Nonninger Tim J, Mak Jennifer, Gerisch Birgit, Ramponi Valentina, Kawamura Kazuto, Ripa Roberto, Schilling Klara, Latza Christian, Kölschbach Jonathan, Serrano Manuel, Antebi Adam
Max Planck Institute for Biology of Ageing, Cologne, Germany.
Institute for Research in Biomedicine (IRB Barcelona), Barcelona Institute of Science and Technology (BIST), Barcelona, Spain.
Nat Aging. 2025 Jun 30. doi: 10.1038/s43587-025-00911-4.
Diapause is a long-lived state of resilience that allows organisms to outlast adversity. Caenorhabditis elegans can endure months in a fasting-induced adult reproductive diapause (ARD) and, upon refeeding, regenerate and reproduce. Here we find that mutants of ARD master regulator hlh-30/TFEB arrest in a senescence-like state during ARD and refeeding, in which germline stem cells are characterized by DNA damage, nucleolar expansion, cell cycle arrest and mitochondrial dysfunction, alongside dysregulated immune and growth metabolic signatures, elevated senescence-associated β-galactosidase and premature aging at the organismal level. Forward genetic screens reveal a TFEB-TGFβ signaling axis that systemically controls diapause, stem cell longevity and senescence, aligning nutrient supply to proper metabolism and growth signaling. Notably, TFEB's vital role is conserved in mouse embryonic and human cancer diapause. Thus, ARD offers a powerful model to study stem cell longevity and senescence in vivo, directly relevant to mammals.

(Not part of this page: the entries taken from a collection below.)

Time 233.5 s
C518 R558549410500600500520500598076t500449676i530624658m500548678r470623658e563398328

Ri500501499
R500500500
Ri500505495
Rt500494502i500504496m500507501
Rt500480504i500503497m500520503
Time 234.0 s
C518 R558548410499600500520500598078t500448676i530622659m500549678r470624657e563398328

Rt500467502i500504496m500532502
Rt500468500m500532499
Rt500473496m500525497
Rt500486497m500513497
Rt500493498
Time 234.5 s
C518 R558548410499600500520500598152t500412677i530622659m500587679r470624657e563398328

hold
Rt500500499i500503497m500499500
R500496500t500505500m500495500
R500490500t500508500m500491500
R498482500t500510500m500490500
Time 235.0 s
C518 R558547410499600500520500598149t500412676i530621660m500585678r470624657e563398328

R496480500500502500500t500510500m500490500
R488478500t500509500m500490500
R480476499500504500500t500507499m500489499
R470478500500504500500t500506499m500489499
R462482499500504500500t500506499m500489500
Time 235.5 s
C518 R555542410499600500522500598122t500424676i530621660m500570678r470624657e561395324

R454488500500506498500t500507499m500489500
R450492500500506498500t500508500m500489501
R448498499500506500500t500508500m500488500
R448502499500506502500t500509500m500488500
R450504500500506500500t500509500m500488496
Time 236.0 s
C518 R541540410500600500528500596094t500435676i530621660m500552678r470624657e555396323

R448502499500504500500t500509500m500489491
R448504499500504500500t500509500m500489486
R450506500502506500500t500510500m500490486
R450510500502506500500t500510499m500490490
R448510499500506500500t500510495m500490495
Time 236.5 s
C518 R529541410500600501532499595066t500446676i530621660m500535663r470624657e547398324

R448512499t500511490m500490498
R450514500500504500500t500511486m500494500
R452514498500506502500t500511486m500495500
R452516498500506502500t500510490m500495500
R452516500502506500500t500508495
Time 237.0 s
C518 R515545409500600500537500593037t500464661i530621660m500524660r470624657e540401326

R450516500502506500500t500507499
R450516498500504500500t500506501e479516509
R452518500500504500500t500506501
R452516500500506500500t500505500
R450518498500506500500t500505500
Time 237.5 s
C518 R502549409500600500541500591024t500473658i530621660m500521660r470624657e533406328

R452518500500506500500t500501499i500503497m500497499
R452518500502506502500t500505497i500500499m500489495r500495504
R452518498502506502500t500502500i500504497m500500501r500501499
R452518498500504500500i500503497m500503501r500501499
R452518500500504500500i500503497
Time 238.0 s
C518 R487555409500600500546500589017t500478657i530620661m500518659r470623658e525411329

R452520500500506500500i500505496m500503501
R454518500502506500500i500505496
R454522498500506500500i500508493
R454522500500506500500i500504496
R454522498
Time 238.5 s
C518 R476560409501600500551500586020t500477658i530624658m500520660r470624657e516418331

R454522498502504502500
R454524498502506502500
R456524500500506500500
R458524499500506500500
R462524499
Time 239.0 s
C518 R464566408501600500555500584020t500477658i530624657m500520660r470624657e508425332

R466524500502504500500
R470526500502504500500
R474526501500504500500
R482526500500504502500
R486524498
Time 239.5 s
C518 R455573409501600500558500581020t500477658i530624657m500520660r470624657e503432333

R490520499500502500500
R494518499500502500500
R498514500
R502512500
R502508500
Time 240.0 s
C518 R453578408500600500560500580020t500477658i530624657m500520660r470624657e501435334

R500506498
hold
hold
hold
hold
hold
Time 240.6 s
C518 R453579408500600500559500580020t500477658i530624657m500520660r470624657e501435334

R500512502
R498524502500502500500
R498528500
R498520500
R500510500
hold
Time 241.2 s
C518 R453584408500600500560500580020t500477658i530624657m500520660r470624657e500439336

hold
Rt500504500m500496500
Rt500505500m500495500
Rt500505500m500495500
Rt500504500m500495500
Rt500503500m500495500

滞育是一种长期的恢复力状态,使生物体能够在逆境中存活更长时间。秀丽隐杆线虫可以在禁食诱导的成虫生殖滞育(ARD)状态下耐受数月,重新进食后能够再生并繁殖。我们发现,ARD主要调节因子hlh-30/TFEB的突变体在ARD和重新进食期间会停滞在类似衰老的状态,其中生殖系干细胞的特征是DNA损伤、核仁扩大、细胞周期停滞和线粒体功能障碍,同时伴有免疫和生长代谢信号失调、衰老相关β-半乳糖苷酶升高以及机体水平的早衰。正向遗传学筛选揭示了一个TFEB-TGFβ信号轴,该信号轴系统地控制滞育、干细胞寿命和衰老,使营养供应与适当的代谢和生长信号相匹配。值得注意的是,TFEB的重要作用在小鼠胚胎和人类癌症滞育中是保守的。因此,ARD为研究体内干细胞寿命和衰老提供了一个强大的模型,与哺乳动物直接相关。